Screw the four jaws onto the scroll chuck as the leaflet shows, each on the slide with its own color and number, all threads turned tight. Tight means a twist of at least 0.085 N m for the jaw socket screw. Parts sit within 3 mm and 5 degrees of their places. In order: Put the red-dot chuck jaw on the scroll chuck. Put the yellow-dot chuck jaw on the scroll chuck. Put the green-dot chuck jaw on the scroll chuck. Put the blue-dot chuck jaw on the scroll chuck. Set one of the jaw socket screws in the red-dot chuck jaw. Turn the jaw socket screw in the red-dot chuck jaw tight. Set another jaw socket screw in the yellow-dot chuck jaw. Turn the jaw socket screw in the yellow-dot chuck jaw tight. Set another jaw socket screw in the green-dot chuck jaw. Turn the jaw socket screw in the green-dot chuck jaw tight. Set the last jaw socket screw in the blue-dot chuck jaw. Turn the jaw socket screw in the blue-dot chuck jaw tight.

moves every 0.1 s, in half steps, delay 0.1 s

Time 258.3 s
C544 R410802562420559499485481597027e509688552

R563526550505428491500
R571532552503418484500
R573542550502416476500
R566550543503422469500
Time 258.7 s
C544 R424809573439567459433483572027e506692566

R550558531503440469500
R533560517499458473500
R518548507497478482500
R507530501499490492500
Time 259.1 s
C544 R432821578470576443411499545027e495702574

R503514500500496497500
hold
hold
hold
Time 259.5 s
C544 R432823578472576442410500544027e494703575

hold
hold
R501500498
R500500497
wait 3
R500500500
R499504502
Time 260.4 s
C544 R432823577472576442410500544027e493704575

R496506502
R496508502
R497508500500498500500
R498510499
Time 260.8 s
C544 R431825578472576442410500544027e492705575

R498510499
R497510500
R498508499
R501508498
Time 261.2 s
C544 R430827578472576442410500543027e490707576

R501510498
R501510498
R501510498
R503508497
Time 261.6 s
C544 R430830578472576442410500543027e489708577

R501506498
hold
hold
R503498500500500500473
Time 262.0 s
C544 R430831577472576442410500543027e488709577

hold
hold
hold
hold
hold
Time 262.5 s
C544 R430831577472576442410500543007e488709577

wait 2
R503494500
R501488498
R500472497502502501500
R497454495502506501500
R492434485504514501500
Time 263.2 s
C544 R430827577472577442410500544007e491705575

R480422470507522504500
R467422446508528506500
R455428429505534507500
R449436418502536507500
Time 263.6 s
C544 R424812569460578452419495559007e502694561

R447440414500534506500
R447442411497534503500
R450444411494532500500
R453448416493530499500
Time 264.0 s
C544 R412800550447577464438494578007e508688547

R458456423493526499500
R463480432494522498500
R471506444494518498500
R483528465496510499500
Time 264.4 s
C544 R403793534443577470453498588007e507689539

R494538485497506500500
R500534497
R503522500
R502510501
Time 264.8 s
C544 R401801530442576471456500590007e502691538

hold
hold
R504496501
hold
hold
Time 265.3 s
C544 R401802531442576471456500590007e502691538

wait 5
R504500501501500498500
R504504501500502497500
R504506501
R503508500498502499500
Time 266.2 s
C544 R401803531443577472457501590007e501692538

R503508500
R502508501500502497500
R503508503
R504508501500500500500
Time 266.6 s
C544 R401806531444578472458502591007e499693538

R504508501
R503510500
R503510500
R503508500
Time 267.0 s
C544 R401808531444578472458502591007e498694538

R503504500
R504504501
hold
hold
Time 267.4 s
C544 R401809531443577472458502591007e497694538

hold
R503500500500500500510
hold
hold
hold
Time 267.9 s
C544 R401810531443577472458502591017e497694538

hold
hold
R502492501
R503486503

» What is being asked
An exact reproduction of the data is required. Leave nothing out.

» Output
Screw the four jaws onto the scroll chuck as the leaflet shows, each on the slide with its own color and number, all threads turned tight. Tight means a twist of at least 0.085 N m for the jaw socket screw. Parts sit within 3 mm and 5 degrees of their places. In order: Put the red-dot chuck jaw on the scroll chuck. Put the yellow-dot chuck jaw on the scroll chuck. Put the green-dot chuck jaw on the scroll chuck. Put the blue-dot chuck jaw on the scroll chuck. Set one of the jaw socket screws in the red-dot chuck jaw. Turn the jaw socket screw in the red-dot chuck jaw tight. Set another jaw socket screw in the yellow-dot chuck jaw. Turn the jaw socket screw in the yellow-dot chuck jaw tight. Set another jaw socket screw in the green-dot chuck jaw. Turn the jaw socket screw in the green-dot chuck jaw tight. Set the last jaw socket screw in the blue-dot chuck jaw. Turn the jaw socket screw in the blue-dot chuck jaw tight.

moves every 0.1 s, in half steps, delay 0.1 s

Time 258.3 s
C544 R410802562420559499485481597027e509688552

R563526550505428491500
R571532552503418484500
R573542550502416476500
R566550543503422469500
Time 258.7 s
C544 R424809573439567459433483572027e506692566

R550558531503440469500
R533560517499458473500
R518548507497478482500
R507530501499490492500
Time 259.1 s
C544 R432821578470576443411499545027e495702574

R503514500500496497500
hold
hold
hold
Time 259.5 s
C544 R432823578472576442410500544027e494703575

hold
hold
R501500498
R500500497
wait 3
R500500500
R499504502
Time 260.4 s
C544 R432823577472576442410500544027e493704575

R496506502
R496508502
R497508500500498500500
R498510499
Time 260.8 s
C544 R431825578472576442410500544027e492705575

R498510499
R497510500
R498508499
R501508498
Time 261.2 s
C544 R430827578472576442410500543027e490707576

R501510498
R501510498
R501510498
R503508497
Time 261.6 s
C544 R430830578472576442410500543027e489708577

R501506498
hold
hold
R503498500500500500473
Time 262.0 s
C544 R430831577472576442410500543027e488709577

hold
hold
hold
hold
hold
Time 262.5 s
C544 R430831577472576442410500543007e488709577

wait 2
R503494500
R501488498
R500472497502502501500
R497454495502506501500
R492434485504514501500
Time 263.2 s
C544 R430827577472577442410500544007e491705575

R480422470507522504500
R467422446508528506500
R455428429505534507500
R449436418502536507500
Time 263.6 s
C544 R424812569460578452419495559007e502694561

R447440414500534506500
R447442411497534503500
R450444411494532500500
R453448416493530499500
Time 264.0 s
C544 R412800550447577464438494578007e508688547

R458456423493526499500
R463480432494522498500
R471506444494518498500
R483528465496510499500
Time 264.4 s
C544 R403793534443577470453498588007e507689539

R494538485497506500500
R500534497
R503522500
R502510501
Time 264.8 s
C544 R401801530442576471456500590007e502691538

hold
hold
R504496501
hold
hold
Time 265.3 s
C544 R401802531442576471456500590007e502691538

wait 5
R504500501501500498500
R504504501500502497500
R504506501
R503508500498502499500
Time 266.2 s
C544 R401803531443577472457501590007e501692538

R503508500
R502508501500502497500
R503508503
R504508501500500500500
Time 266.6 s
C544 R401806531444578472458502591007e499693538

R504508501
R503510500
R503510500
R503508500
Time 267.0 s
C544 R401808531444578472458502591007e498694538

R503504500
R504504501
hold
hold
Time 267.4 s
C544 R401809531443577472458502591007e497694538

hold
R503500500500500500510
hold
hold
hold
Time 267.9 s
C544 R401810531443577472458502591017e497694538

hold
hold
R502492501
R503486503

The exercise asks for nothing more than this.